A "WHO Strategy for Malaria Elimination in the Greater Mekong subregion (2015-2030)" was endorsed by all 5 countries, as well as China.

In 2010, an estimated 7% of people starting antiretroviral therapy (ART) in developing countries had drug-resistant HIV. In developed countries, the same figure was 10–20%. Some countries have recently reported levels at or above 15% amongst those starting HIV treatment, and up to 40% among people re-starting treatment. This requires urgent attention.

Increasing levels of resistance have important economic implications as second and third-line regimens are 3 times and 18 times more expensive, respectively, than first-line drugs.

Since September 2015, WHO has recommended that everyone living with HIV start on antiretroviral treatment. Greater use of ART is expected to further increase ART resistance in all regions of the world. To maximize the long-term effectiveness of first-line ART regimens, and to ensure that people are taking the most effective regimen, it is essential to continue monitoring resistance and to minimize its further emergence and spread.

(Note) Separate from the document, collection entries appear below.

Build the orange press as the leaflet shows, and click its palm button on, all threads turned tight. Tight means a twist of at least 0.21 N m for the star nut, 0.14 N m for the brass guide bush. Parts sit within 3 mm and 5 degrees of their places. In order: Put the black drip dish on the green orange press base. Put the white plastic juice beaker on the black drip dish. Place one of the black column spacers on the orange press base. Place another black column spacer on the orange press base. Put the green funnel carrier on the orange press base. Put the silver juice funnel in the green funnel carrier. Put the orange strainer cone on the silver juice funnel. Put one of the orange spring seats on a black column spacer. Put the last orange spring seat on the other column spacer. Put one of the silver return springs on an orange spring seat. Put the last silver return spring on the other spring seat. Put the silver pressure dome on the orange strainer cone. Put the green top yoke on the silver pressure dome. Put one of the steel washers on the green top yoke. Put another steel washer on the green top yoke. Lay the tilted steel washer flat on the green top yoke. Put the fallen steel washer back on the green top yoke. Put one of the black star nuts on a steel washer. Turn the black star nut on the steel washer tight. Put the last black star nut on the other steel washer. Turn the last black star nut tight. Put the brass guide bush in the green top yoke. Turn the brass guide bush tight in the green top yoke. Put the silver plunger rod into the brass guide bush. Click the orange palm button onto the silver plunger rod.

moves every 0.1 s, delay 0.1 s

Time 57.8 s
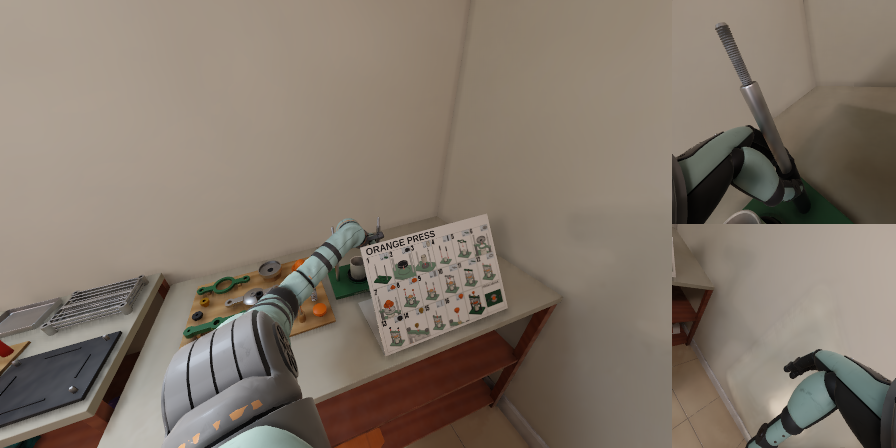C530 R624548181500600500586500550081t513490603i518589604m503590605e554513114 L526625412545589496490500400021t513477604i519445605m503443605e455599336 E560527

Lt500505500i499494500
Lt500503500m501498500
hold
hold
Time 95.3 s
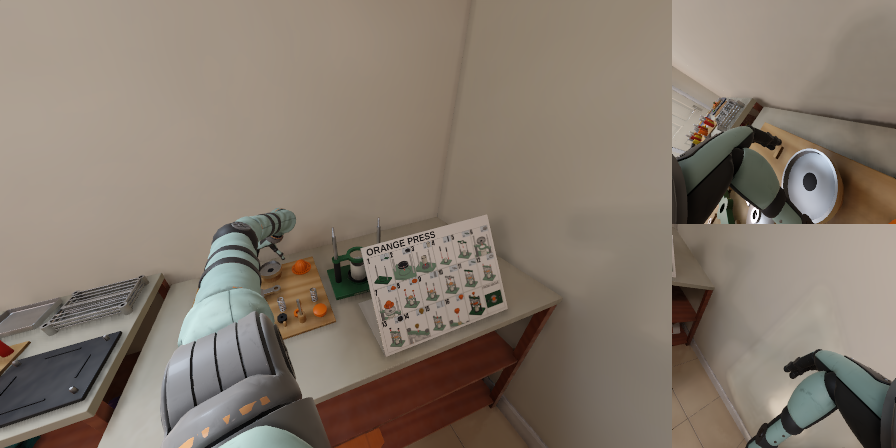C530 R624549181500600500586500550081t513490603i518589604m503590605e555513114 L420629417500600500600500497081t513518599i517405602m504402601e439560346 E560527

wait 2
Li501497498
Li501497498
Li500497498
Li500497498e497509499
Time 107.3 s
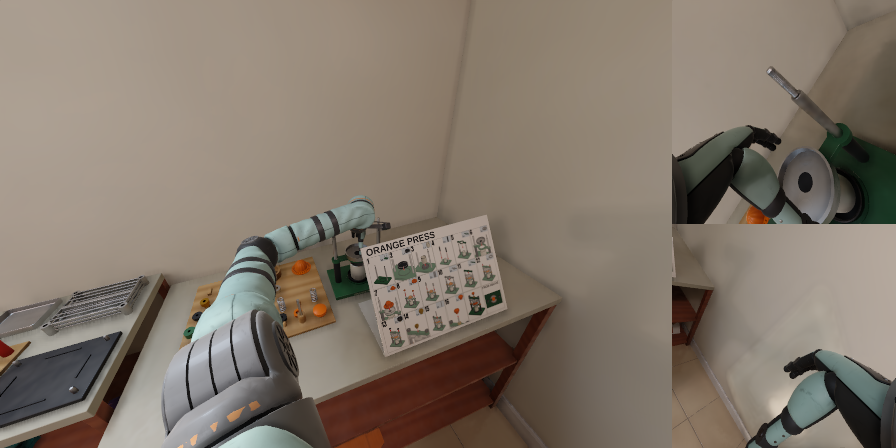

In consultation with countries, partners, and stakeholders, WHO is currently developing a new Global Action Plan for HIV Drug Resistance (2017-2021).

Antiviral drugs are important for the treatment of epidemic and pandemic influenza.

So far, virtually all influenza A viruses circulating in humans were resistant to one category of antiviral drugs – M2 Inhibitors (amantadine and rimantadine). However, the frequency of resistance to the neuraminidase inhibitor oseltamivir remains low (1-2%). Antiviral susceptibility is constantly monitored through the WHO Global Influenza Surveillance and Response System.